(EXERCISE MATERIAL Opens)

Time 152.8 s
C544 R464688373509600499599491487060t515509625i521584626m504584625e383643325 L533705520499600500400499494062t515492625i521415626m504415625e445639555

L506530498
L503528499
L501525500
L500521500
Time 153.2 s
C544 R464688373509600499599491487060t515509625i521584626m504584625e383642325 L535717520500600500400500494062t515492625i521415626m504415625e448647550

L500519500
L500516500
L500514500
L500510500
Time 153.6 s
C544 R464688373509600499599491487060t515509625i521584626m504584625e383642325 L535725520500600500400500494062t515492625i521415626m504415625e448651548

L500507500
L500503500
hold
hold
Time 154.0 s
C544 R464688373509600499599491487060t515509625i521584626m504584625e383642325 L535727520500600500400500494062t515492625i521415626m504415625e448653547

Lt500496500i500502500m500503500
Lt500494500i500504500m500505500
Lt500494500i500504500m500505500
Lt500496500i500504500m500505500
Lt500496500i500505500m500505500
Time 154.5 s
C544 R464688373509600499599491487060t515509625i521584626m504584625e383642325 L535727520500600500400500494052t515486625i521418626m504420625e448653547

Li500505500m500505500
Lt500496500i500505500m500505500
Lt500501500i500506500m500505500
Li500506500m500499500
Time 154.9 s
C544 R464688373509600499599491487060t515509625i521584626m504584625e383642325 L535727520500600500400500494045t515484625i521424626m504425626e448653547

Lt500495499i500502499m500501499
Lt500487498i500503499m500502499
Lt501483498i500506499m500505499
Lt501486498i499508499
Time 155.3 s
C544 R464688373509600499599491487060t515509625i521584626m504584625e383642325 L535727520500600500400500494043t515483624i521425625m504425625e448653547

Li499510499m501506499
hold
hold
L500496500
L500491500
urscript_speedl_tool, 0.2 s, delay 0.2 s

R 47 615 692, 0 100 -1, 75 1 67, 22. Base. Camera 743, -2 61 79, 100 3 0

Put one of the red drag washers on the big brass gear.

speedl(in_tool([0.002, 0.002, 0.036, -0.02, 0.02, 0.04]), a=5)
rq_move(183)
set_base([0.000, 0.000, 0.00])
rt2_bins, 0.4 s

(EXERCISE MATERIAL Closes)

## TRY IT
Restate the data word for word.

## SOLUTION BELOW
Time 152.8 s
C544 R464688373509600499599491487060t515509625i521584626m504584625e383643325 L533705520499600500400499494062t515492625i521415626m504415625e445639555

L506530498
L503528499
L501525500
L500521500
Time 153.2 s
C544 R464688373509600499599491487060t515509625i521584626m504584625e383642325 L535717520500600500400500494062t515492625i521415626m504415625e448647550

L500519500
L500516500
L500514500
L500510500
Time 153.6 s
C544 R464688373509600499599491487060t515509625i521584626m504584625e383642325 L535725520500600500400500494062t515492625i521415626m504415625e448651548

L500507500
L500503500
hold
hold
Time 154.0 s
C544 R464688373509600499599491487060t515509625i521584626m504584625e383642325 L535727520500600500400500494062t515492625i521415626m504415625e448653547

Lt500496500i500502500m500503500
Lt500494500i500504500m500505500
Lt500494500i500504500m500505500
Lt500496500i500504500m500505500
Lt500496500i500505500m500505500
Time 154.5 s
C544 R464688373509600499599491487060t515509625i521584626m504584625e383642325 L535727520500600500400500494052t515486625i521418626m504420625e448653547

Li500505500m500505500
Lt500496500i500505500m500505500
Lt500501500i500506500m500505500
Li500506500m500499500
Time 154.9 s
C544 R464688373509600499599491487060t515509625i521584626m504584625e383642325 L535727520500600500400500494045t515484625i521424626m504425626e448653547

Lt500495499i500502499m500501499
Lt500487498i500503499m500502499
Lt501483498i500506499m500505499
Lt501486498i499508499
Time 155.3 s
C544 R464688373509600499599491487060t515509625i521584626m504584625e383642325 L535727520500600500400500494043t515483624i521425625m504425625e448653547

Li499510499m501506499
hold
hold
L500496500
L500491500
urscript_speedl_tool, 0.2 s, delay 0.2 s

R 47 615 692, 0 100 -1, 75 1 67, 22. Base. Camera 743, -2 61 79, 100 3 0

Put one of the red drag washers on the big brass gear.

speedl(in_tool([0.002, 0.002, 0.036, -0.02, 0.02, 0.04]), a=5)
rq_move(183)
set_base([0.000, 0.000, 0.00])
rt2_bins, 0.4 s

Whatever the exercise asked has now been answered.